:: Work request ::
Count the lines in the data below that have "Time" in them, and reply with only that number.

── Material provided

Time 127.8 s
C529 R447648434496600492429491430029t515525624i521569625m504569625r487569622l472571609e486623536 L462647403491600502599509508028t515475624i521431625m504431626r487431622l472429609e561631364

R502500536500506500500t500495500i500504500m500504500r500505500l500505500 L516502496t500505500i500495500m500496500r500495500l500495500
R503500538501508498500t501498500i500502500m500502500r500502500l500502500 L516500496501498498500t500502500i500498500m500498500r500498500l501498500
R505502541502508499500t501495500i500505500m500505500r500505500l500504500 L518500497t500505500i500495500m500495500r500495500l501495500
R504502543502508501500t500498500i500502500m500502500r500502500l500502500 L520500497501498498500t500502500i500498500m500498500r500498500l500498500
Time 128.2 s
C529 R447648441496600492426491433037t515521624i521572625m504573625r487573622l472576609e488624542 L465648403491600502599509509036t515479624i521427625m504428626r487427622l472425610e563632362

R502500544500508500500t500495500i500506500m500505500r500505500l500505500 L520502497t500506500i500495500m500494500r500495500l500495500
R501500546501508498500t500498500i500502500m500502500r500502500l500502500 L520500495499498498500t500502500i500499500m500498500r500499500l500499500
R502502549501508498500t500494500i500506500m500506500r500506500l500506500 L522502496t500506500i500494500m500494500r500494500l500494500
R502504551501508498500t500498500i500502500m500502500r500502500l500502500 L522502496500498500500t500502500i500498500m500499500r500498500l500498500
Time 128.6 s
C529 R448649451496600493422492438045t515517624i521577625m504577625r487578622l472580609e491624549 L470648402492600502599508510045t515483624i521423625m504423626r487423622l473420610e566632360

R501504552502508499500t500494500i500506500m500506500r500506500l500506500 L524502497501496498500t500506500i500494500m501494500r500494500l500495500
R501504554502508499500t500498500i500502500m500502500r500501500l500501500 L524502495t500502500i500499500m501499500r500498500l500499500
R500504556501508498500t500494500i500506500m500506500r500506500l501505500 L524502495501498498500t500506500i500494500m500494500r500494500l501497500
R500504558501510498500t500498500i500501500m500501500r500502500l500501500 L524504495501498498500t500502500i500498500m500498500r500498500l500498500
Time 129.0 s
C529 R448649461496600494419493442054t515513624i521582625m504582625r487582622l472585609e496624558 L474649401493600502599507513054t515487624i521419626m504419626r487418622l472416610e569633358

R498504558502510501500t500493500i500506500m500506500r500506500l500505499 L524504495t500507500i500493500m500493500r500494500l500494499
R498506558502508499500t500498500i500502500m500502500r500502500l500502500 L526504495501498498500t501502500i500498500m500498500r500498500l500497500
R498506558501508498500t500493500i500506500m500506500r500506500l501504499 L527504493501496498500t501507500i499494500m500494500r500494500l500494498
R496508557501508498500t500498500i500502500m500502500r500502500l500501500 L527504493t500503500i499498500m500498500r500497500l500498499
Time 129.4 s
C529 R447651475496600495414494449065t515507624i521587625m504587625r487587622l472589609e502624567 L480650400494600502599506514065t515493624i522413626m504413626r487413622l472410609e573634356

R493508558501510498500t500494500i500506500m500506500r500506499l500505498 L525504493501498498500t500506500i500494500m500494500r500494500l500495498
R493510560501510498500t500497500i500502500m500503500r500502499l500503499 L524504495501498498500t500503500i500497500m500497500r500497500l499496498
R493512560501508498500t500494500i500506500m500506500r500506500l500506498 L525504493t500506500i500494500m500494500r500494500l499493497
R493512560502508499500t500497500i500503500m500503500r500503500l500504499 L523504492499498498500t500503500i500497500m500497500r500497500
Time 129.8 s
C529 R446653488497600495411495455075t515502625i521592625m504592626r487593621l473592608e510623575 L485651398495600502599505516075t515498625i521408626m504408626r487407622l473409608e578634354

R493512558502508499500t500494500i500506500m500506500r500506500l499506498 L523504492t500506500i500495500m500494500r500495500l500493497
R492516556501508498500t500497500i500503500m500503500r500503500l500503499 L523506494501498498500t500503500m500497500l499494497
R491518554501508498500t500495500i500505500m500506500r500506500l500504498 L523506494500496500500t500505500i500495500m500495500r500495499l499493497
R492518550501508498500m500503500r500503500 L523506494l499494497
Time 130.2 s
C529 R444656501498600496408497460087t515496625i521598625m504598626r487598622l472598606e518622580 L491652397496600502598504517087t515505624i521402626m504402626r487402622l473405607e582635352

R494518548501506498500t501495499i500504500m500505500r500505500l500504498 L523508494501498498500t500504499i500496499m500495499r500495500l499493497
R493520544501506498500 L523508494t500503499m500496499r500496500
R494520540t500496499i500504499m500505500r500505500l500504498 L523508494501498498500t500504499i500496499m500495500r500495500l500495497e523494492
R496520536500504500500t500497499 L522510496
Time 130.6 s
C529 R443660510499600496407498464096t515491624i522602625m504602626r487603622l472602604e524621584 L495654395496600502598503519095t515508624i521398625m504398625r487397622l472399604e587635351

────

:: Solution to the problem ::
8